On the other hand, the population of the endangered Ozark Big-Eared Bat is down to around 1,500 in Oklahoma, where the US Fish and Wildlife Service has recently created a refuge for their protection.
No fly-by-night operation
Bats use caves because temperatures there are relatively stable for hibernation and maternity. The Virginia Big-Eared Bat, for instance, hibernates by lowering body temperature to 40 degrees. In summer, females find warmer maternity caves to give birth to a single "pup." The males leave and roost in clusters away from the caves.
If the winter cave is disturbed even slightly by humans, air pressure and temperature can change. The bats awaken.
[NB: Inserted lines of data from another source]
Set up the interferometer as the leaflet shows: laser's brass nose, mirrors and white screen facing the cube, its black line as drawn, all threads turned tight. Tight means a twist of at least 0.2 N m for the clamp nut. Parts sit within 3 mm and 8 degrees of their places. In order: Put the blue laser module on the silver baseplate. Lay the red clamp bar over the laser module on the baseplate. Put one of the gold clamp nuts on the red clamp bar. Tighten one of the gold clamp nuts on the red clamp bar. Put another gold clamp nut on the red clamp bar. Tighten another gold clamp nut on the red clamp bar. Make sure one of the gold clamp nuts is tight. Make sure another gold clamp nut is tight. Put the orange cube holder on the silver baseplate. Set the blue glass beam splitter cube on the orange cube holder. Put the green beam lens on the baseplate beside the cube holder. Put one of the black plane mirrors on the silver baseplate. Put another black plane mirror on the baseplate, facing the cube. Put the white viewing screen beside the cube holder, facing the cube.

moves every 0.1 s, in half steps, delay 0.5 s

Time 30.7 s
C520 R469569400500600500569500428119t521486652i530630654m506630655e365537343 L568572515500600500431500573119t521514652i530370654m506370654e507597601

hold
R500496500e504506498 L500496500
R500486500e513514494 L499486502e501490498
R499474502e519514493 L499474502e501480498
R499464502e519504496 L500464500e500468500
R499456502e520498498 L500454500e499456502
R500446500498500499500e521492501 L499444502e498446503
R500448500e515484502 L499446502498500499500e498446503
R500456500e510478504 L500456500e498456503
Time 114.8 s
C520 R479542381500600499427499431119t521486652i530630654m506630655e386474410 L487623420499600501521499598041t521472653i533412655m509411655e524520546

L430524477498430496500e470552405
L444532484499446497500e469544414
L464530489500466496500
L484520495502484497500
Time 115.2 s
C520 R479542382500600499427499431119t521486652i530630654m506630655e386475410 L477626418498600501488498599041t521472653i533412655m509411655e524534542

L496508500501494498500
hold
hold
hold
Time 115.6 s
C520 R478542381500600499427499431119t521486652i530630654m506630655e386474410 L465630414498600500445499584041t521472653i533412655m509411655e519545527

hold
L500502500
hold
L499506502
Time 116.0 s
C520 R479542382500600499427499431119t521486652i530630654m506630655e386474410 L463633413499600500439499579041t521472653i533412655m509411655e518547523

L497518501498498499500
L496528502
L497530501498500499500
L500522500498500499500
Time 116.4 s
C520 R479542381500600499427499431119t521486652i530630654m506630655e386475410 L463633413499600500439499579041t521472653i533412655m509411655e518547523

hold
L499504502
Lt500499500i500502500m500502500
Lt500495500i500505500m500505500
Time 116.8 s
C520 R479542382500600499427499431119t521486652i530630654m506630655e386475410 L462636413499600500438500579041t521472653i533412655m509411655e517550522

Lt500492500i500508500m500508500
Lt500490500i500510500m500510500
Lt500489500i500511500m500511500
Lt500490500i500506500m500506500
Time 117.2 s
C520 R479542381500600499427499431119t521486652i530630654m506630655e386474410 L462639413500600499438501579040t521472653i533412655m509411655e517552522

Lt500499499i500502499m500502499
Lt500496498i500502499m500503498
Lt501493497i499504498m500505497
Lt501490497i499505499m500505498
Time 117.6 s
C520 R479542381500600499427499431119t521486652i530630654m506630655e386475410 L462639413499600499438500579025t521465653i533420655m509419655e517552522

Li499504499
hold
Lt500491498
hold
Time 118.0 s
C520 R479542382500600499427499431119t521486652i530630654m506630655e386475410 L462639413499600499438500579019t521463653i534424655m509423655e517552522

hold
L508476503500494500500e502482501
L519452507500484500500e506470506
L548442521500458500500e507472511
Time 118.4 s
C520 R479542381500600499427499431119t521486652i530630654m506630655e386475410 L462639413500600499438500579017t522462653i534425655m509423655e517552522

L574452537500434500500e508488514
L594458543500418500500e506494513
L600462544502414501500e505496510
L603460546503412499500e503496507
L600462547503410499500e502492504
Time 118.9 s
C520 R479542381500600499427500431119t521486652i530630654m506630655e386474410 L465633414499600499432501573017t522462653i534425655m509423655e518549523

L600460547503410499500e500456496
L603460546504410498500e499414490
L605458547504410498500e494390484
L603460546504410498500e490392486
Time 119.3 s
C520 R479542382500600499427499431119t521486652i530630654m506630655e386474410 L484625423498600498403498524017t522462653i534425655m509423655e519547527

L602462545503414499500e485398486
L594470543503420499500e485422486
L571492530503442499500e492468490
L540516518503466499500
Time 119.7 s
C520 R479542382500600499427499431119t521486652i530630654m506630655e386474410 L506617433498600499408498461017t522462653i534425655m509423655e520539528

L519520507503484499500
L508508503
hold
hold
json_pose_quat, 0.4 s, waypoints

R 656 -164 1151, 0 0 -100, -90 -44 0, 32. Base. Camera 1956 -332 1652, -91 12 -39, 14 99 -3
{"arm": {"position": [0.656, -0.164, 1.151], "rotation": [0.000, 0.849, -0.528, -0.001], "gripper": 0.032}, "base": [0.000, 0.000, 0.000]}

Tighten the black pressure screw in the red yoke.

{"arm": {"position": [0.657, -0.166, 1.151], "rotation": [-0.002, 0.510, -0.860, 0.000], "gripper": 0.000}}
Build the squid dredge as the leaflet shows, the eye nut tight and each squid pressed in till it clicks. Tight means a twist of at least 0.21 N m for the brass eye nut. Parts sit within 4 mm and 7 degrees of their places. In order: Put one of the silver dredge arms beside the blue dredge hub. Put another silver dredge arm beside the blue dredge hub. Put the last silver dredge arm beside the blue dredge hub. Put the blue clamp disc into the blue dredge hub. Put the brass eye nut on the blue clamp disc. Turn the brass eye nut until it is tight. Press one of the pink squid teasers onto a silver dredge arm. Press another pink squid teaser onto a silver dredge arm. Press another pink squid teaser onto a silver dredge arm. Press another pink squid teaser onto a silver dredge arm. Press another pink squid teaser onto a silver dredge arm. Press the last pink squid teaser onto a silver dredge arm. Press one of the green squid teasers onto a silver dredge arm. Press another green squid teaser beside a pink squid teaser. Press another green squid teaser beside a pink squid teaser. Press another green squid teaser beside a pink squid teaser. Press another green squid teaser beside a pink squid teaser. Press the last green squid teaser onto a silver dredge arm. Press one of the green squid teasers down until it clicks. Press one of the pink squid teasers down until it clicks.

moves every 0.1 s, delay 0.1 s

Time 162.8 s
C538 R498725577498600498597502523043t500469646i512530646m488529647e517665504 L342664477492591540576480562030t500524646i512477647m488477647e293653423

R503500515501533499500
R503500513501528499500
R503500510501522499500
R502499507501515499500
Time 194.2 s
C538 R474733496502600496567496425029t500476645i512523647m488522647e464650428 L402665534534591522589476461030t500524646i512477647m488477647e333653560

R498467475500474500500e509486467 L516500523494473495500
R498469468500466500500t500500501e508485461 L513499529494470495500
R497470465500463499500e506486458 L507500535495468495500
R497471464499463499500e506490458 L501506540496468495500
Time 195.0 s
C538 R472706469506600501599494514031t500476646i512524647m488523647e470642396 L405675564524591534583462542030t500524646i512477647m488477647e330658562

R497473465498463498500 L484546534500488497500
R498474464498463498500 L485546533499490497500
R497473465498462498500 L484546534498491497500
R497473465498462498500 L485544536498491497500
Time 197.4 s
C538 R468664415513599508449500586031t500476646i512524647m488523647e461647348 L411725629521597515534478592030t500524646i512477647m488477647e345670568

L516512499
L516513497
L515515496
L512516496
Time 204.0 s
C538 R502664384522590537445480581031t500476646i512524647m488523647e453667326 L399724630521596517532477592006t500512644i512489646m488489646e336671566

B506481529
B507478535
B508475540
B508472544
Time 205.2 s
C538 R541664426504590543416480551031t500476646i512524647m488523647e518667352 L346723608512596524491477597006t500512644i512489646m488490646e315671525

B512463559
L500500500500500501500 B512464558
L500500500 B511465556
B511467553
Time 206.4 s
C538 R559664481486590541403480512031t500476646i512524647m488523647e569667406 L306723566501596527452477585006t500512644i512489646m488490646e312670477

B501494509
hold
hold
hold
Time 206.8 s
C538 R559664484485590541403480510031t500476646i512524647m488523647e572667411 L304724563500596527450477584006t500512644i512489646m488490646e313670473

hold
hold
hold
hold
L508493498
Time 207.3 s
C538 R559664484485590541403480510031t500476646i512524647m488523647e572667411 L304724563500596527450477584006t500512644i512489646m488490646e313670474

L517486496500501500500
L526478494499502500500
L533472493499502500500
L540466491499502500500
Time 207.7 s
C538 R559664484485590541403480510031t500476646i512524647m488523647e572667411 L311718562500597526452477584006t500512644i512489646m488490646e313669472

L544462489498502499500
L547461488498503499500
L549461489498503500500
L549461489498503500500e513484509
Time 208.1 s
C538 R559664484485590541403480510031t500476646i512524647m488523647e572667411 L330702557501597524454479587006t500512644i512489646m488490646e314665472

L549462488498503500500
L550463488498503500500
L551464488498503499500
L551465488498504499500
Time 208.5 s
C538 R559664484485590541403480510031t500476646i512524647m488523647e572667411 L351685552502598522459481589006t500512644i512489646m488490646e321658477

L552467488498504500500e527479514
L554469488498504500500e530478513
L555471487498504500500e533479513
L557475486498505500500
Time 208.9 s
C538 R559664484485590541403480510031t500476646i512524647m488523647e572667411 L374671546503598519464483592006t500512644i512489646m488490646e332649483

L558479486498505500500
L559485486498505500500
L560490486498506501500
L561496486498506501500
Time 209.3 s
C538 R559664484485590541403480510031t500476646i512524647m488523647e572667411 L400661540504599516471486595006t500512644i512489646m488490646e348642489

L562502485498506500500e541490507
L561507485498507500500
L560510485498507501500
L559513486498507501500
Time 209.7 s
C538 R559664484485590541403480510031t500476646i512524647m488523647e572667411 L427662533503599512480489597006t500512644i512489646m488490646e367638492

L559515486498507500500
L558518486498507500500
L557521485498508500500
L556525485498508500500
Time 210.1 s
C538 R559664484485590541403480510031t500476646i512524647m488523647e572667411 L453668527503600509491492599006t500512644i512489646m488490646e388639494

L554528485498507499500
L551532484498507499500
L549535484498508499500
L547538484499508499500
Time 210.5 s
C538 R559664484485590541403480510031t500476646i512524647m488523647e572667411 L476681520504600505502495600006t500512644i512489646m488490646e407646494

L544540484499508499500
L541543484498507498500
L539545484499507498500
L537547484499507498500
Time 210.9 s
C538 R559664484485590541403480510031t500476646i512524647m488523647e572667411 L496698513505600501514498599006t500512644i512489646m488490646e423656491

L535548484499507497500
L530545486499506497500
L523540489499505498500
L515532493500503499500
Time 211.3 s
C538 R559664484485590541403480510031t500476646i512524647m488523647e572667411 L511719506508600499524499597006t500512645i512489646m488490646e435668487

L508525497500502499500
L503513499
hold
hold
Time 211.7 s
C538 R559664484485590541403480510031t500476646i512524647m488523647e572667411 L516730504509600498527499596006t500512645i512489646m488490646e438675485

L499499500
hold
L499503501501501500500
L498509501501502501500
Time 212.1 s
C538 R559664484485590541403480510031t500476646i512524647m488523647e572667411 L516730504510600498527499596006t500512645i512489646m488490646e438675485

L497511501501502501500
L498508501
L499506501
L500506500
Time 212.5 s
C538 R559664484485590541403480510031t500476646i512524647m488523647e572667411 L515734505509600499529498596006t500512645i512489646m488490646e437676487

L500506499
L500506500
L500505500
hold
In the disturbance, the creatures then consume much of the body fat intended to get them through the winter.
"There was a sort of trial-and-error period when we weren't sure the grates were going to work, " says Thomas Kunz, a biology professor at Boston University who studies bats. "And by working with some of the spelunking societies, some of the caves have been managed to the point where colonies are returning."
One of the strategies used by BCI is to protect the crucial hibernation sites. "As we protect these sites where really large numbers of bats assemble for most of the year," Mr. Tuttle says, "they become centers for dispersal into other sites."
Tuttle, who has written four articles on bats for the National Geographic magazine, has seen BCI membership jump to 14,000 recently because of rising public interest in bats and in building small bat houses to attract them.
BCI has held workshops for the last five years to train some 100 wildlife managers from all over North America about bat conservation and how to include low-cost bat projects in ongoing programs. "We have a number of collaborative projects under way now," says Tuttle, "and next year we are establishing the National Bat Conservation Partnership with the US government."
Major challenges remain to prevent extinction of some bats. The Mexican Free Tail Bat, which winters in Mexico and summers in the US southwest, has been scorned in Mexico for years. "People dynamited the bats or burned them in caves there because they think all bats are vampires," Tuttle says.
The population of the migrating bats had once been estimated at 25 million some 10 years ago in a cave in Arizona.
"Now there are only around 30,000," he says. "Over the last two years we have had a collaborative-education program with Mexico, and we are lining up some of the biggest bat caves there for protection and purchase."